The vociferous Chinese bloggers shed more light in the uneasy association. “Crimea holds a referendum to split from Ukraine, and unbelievably there are people amongst you all cheering it on. Did you know in 1945 October, the Soviet Union also encouraged a referendum in Mongolia, with only 500,000 people participating, but was able to cut away 15% of China’s territory,” wrote Cui Chenghao on Sina Weibo. 

Old wounds

They got even more riled when the Russian Embassy raised the Tiananmen massacre of June 4, 1989.

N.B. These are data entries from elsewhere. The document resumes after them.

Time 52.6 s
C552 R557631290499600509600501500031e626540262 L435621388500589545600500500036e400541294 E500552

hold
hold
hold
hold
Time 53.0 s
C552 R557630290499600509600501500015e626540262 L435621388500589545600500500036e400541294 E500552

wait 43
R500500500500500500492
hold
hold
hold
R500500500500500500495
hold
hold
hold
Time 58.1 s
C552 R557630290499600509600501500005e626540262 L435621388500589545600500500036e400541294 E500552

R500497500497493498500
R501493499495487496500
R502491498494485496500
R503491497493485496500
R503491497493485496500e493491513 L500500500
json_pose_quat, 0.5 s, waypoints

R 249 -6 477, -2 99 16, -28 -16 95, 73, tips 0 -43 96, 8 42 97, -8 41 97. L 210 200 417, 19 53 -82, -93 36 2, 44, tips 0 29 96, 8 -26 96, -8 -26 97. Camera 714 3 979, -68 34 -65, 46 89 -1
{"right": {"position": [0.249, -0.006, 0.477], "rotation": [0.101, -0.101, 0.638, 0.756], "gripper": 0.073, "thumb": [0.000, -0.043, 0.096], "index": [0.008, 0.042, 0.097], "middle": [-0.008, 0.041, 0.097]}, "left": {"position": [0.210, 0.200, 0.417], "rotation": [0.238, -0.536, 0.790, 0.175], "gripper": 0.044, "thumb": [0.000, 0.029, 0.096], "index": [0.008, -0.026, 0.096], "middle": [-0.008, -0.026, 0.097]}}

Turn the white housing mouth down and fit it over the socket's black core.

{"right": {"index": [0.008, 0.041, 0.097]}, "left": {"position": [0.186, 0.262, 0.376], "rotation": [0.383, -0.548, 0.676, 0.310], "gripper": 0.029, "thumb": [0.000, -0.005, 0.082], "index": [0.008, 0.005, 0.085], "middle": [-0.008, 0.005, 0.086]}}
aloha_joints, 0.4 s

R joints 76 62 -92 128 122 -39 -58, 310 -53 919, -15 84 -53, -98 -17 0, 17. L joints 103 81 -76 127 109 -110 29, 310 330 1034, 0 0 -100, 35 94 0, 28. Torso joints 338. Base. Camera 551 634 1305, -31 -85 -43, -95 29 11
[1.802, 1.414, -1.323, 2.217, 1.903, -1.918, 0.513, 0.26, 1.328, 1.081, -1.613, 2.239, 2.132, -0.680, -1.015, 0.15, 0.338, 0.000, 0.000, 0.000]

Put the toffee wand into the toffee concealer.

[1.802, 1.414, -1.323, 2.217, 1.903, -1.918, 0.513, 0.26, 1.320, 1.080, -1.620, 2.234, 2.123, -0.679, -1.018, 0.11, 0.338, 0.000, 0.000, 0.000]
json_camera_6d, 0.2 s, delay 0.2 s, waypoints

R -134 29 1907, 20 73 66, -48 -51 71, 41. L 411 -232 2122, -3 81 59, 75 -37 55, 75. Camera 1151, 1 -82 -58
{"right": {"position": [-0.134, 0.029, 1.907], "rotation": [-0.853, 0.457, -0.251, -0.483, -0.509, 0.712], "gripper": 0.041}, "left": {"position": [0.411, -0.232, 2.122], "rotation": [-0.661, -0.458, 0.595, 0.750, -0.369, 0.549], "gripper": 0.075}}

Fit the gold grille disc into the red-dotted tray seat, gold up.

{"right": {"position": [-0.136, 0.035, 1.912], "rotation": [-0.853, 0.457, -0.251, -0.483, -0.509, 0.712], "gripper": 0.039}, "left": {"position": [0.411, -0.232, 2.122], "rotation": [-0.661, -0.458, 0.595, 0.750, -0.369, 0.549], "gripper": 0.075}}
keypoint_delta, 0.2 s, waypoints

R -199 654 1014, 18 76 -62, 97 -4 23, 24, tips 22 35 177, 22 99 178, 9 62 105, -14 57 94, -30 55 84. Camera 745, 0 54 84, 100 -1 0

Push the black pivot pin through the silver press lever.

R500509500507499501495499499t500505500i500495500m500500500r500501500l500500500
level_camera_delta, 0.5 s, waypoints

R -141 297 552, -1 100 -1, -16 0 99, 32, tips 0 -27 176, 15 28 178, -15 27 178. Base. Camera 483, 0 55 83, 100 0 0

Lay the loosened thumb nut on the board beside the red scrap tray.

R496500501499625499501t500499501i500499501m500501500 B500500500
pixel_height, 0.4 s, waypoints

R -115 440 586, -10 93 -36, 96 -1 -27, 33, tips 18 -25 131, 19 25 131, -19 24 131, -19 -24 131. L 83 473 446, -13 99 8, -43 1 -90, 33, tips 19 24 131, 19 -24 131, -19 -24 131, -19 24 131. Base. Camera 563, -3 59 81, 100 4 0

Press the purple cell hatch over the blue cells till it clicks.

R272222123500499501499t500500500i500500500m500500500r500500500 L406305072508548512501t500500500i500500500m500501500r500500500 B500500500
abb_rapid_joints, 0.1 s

“Western sanctions may bring Russia and China closer together,” wrote the Russian Embassy in Beijing on its official Sina Weibo account. “Some Western countries want to stop military cooperation with Russia. The current situation facing Russia is a bit similar to what China encountered after the Tiananmen Square incident.  A student protest in 1989 turned into an occupation by protesters of Beijing’s Tiananmen Square. That ended when Chinese troops fired on the protesters, killing an unknown number. Global leaders condemned the Chinese regime, just as they are condemning Russia now.

“Do you want to drag China into the water?” responded Xuanxuanman.  ‘First return the 1.5 million square kilometers of occupied land to China to show your sincerity!” 

It was not surprising when China pounced on Japan Prime Minister Shinzo Abe for citing the parallel between Russia’s behavior in Crimea and China’s actions in the disputed East and South China Seas at the G7 meeting.

Chinese Foreign Ministry spokesman Hong Lei launched personal invectives on Abe, reminiscent of his attack on President Aquino.

“We’ve long since said that this Japanese leader on the one hand hypocritically proposes improving Sino-Japan ties and on the other says bad things about China wherever he is internationally… to mislead the public with prevarication and deliberate falsehoods and blacken China’s name. But this cannot pull the wool over the eyes of the international community.” lambasted Hong.

But he is mistaken. 

In a survey of 14,400 people in 14 countries, its own Global Times newspaper found 29% of respondents described China as “belligerent” in international affairs.

It seems that a “bully brotherhood” is an oxymoron. After all, bullying is a form of power jockeying. In the end, there can only be one super bully. – Rappler.com

Yoly Villanueva-Ong, the founder of Campaigns & Grey, is currently Group Chairperson for the Campaigns Group of companies. She writes weekly for Rappler.